Designing a house for an artist demands a different kind of process, says architect Thomas Hickey of GRADE in New York.
“The dynamics were awesome,” he says. “But we kept modifying and tweaking the design.”
At the outset, mosaic artist Sara Baldwin of New Ravenna Mosaics handed him a sketch of a very modern building that was inspired, he says, by the New York Botanical Gardens in Harlem.
“She liked the barrel-vaulted timber with the exposed trusses,” he says. “The challenge was translating them to a residential scale.”
He succeeded. The studio portion of the house in Eastville, Va., designed as a place to open up not only to her work but to the woods and the Chesapeake Bay, 75 yards to the west.
“You have to look through the pine trees to see it, but you can hear it,” he says. “She wanted to be perched up, with a long view of the land and then the water.”
The idea was to create a retreat where Baldwin could lay out her tile and design, or entertain the occasional client.
An approach up a steep hill reveals a studio-house that’s almost fortress-like in its effort to maintain its privacy. There’s a zinc roof for the curving barrel vault, redwood timber beams shipped in from the Northwest and mahogany siding courtesy of Baldwin’s grandfather’s collection. Stone slab flooring came from Italy, and exterior stucco matches that of the sand all ‘round the house.
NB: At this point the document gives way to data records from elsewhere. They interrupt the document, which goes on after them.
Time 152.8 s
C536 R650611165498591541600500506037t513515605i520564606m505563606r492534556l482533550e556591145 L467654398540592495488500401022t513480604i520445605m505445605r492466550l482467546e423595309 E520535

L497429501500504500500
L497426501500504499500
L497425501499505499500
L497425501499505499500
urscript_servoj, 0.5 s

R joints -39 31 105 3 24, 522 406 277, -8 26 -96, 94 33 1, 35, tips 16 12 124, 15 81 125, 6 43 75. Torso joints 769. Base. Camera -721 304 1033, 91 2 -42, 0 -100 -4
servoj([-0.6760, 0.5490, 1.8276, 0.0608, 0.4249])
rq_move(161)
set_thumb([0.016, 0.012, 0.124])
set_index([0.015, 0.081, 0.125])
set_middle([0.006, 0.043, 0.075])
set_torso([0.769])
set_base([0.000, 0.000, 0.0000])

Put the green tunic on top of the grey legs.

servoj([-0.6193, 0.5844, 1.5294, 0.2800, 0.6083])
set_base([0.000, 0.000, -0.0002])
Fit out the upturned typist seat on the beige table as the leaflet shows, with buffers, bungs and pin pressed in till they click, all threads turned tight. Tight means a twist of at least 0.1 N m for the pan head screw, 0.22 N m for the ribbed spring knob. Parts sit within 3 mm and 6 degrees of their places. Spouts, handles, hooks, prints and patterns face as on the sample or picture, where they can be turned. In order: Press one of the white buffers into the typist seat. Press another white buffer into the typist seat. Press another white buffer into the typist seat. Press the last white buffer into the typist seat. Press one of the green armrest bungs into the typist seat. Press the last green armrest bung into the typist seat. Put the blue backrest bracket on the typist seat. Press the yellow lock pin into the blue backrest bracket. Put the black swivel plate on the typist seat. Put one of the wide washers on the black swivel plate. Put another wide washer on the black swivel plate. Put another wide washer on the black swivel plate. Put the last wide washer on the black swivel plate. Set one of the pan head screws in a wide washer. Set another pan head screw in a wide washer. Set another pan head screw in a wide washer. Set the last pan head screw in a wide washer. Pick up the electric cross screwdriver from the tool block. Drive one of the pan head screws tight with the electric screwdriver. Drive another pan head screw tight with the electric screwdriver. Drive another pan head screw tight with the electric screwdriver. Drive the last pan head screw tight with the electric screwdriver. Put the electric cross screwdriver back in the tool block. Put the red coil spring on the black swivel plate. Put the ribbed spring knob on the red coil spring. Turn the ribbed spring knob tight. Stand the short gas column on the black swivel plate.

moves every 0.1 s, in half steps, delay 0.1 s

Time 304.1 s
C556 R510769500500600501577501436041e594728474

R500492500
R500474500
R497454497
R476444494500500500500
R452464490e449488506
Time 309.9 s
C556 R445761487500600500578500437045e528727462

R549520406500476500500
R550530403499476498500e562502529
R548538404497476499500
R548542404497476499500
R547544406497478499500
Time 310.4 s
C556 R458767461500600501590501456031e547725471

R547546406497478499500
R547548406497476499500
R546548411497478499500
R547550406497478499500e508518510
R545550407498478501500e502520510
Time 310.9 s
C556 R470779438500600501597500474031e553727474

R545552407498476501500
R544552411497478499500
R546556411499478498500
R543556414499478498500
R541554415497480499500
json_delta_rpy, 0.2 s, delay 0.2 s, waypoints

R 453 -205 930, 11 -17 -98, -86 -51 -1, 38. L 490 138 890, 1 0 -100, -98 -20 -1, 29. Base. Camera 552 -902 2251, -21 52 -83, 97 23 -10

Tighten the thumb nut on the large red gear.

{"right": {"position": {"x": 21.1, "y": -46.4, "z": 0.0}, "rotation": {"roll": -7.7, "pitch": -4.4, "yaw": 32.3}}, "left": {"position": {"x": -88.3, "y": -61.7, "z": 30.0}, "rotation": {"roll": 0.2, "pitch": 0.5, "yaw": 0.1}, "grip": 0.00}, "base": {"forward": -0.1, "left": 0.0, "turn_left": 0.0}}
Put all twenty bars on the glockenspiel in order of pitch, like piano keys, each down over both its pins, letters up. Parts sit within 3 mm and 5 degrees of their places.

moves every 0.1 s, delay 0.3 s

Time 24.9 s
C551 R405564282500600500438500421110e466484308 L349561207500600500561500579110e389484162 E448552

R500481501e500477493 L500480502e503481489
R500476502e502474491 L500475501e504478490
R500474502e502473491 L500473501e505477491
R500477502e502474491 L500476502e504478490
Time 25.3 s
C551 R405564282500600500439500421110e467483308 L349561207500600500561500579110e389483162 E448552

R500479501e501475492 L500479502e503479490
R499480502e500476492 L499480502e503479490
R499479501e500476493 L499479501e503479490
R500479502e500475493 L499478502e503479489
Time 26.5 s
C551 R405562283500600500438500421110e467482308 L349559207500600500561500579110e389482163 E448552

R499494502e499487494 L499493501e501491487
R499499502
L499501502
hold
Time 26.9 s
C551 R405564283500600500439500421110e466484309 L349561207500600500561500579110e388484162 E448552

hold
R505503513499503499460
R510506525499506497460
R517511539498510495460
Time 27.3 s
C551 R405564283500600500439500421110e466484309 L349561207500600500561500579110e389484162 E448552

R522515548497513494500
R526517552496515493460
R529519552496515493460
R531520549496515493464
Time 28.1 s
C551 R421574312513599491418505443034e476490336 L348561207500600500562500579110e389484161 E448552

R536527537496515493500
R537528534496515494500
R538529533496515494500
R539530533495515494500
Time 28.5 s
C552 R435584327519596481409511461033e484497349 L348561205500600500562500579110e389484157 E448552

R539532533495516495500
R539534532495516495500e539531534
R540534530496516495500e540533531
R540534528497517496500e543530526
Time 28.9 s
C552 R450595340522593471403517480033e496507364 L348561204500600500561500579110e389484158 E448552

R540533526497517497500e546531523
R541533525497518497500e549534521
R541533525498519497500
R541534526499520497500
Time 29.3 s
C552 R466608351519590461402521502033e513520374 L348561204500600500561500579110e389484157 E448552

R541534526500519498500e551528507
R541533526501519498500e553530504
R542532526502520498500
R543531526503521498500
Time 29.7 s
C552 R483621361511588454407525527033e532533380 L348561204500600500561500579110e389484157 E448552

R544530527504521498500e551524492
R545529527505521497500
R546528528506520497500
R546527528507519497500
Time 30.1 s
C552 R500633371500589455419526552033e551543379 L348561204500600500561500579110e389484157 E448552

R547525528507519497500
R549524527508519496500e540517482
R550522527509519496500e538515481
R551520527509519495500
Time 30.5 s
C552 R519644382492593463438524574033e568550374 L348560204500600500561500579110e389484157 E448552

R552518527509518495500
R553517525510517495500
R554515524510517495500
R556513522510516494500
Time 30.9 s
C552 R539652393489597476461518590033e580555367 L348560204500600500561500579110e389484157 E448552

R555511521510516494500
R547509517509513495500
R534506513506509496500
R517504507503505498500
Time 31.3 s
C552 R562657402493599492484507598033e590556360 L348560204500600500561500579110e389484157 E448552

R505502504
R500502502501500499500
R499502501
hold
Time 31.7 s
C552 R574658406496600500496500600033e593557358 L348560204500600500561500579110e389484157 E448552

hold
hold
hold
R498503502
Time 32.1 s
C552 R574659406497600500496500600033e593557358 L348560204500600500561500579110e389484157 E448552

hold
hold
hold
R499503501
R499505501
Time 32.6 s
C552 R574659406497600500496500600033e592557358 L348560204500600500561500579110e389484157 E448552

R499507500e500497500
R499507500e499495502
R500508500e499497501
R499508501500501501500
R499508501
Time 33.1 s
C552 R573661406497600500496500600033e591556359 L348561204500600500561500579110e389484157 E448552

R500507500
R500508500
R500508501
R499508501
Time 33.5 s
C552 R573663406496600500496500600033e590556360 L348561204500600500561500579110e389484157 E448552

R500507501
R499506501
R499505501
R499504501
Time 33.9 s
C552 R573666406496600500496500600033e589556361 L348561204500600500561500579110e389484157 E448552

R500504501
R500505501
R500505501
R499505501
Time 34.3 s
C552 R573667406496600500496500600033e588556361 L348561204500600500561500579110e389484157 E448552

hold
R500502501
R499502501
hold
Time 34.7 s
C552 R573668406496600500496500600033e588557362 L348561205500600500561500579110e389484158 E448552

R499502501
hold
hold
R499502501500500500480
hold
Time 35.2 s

Inside, the 2,500 square-foot structure offers three bedrooms and three baths – each of which features Baldwin’s own mosaic designs.
The architect is now a big fan of her work, and says he tries to feature one of her designs in every project he does. “It feels custom-made instead of standard,” he says. “And it’s about the same cost.”
Tweaks and modifications aside, this studio-house is an assimilation of two spirits linked by an appreciation for good design.